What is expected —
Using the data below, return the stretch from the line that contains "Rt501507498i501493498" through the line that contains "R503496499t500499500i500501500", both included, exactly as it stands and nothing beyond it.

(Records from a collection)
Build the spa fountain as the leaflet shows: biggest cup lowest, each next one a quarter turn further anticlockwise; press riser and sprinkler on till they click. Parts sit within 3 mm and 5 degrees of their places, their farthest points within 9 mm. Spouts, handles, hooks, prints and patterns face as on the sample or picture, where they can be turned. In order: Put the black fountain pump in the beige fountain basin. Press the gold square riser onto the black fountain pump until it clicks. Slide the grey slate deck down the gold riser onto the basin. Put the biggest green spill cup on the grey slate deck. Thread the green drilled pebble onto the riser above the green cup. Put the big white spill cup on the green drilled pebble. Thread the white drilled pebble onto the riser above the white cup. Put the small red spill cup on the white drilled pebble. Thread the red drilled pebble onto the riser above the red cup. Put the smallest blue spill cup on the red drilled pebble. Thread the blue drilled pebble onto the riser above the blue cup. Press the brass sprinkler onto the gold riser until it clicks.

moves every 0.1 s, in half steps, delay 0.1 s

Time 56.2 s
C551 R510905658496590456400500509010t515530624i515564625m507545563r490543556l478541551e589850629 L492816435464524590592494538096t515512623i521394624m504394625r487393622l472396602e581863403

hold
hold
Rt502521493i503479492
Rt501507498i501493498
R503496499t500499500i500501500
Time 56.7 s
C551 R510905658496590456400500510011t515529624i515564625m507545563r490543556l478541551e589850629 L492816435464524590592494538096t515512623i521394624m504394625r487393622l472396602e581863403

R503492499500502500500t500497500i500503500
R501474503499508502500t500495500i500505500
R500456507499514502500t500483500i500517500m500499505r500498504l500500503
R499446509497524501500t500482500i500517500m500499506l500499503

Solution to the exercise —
Rt501507498i501493498
R503496499t500499500i500501500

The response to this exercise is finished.